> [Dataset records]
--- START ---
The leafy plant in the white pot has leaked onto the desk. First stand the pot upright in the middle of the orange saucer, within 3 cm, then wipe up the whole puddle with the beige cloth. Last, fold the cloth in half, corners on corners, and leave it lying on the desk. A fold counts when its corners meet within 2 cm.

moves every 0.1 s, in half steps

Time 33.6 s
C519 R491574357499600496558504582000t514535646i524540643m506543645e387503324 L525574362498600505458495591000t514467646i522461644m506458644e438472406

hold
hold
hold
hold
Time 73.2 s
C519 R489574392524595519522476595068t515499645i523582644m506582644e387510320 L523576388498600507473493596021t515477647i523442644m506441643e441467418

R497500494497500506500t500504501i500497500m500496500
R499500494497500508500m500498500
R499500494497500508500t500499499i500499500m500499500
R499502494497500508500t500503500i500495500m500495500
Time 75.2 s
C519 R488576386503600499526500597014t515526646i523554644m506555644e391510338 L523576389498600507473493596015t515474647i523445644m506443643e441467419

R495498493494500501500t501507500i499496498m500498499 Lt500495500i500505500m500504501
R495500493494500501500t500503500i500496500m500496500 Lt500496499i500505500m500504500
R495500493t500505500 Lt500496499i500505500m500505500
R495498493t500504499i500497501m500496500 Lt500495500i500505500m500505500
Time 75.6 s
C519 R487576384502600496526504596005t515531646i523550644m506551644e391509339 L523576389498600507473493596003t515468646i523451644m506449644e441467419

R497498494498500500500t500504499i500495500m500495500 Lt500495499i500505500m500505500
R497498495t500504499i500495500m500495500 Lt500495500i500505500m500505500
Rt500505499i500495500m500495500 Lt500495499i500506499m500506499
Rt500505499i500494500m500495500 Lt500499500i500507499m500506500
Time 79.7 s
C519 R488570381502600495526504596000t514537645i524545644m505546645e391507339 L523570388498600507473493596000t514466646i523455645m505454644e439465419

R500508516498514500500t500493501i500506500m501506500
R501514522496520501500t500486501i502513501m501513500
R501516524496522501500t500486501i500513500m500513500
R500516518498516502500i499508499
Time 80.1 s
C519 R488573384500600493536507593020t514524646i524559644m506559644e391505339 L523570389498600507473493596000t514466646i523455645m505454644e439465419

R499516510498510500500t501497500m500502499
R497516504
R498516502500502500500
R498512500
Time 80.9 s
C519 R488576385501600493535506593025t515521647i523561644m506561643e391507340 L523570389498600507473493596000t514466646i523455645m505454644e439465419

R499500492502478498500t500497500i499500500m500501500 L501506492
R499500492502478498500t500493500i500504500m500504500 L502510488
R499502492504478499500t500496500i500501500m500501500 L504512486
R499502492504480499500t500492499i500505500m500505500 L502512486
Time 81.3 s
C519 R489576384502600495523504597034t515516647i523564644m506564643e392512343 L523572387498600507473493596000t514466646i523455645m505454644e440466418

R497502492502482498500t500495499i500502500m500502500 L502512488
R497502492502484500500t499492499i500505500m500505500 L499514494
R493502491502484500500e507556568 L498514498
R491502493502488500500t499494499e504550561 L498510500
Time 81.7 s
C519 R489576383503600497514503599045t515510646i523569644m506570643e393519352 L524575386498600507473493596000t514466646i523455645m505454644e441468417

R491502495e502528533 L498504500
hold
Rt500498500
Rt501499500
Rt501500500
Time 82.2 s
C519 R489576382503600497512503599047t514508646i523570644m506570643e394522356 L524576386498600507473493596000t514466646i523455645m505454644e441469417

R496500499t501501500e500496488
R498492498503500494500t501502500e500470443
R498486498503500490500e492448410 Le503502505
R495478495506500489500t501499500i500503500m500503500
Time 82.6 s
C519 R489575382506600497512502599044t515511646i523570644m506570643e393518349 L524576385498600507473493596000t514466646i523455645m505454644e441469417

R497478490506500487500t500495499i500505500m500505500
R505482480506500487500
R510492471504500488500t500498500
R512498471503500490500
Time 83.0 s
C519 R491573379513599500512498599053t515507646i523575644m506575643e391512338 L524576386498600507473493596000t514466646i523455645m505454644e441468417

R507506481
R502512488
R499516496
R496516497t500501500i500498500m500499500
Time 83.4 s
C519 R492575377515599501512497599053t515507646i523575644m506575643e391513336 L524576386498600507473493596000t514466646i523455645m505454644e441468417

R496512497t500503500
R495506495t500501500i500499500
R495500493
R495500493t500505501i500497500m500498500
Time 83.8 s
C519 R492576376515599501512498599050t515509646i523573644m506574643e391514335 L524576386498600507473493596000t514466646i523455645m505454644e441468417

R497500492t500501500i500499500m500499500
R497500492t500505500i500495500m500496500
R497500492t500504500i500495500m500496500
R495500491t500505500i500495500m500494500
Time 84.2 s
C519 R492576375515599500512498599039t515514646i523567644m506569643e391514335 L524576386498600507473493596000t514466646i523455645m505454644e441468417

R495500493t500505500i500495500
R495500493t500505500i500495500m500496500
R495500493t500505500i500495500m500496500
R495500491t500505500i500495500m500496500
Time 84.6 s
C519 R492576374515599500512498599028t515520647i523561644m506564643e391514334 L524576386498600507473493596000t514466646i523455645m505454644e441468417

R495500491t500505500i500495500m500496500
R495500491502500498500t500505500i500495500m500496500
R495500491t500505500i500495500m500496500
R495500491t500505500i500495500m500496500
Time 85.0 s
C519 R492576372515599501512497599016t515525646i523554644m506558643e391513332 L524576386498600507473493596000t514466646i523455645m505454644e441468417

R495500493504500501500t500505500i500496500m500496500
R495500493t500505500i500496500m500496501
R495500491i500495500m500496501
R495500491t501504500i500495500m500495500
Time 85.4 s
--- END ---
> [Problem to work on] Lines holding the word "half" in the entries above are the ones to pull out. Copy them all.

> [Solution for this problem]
The leafy plant in the white pot has leaked onto the desk. First stand the pot upright in the middle of the orange saucer, within 3 cm, then wipe up the whole puddle with the beige cloth. Last, fold the cloth in half, corners on corners, and leave it lying on the desk. A fold counts when its corners meet within 2 cm.
moves every 0.1 s, in half steps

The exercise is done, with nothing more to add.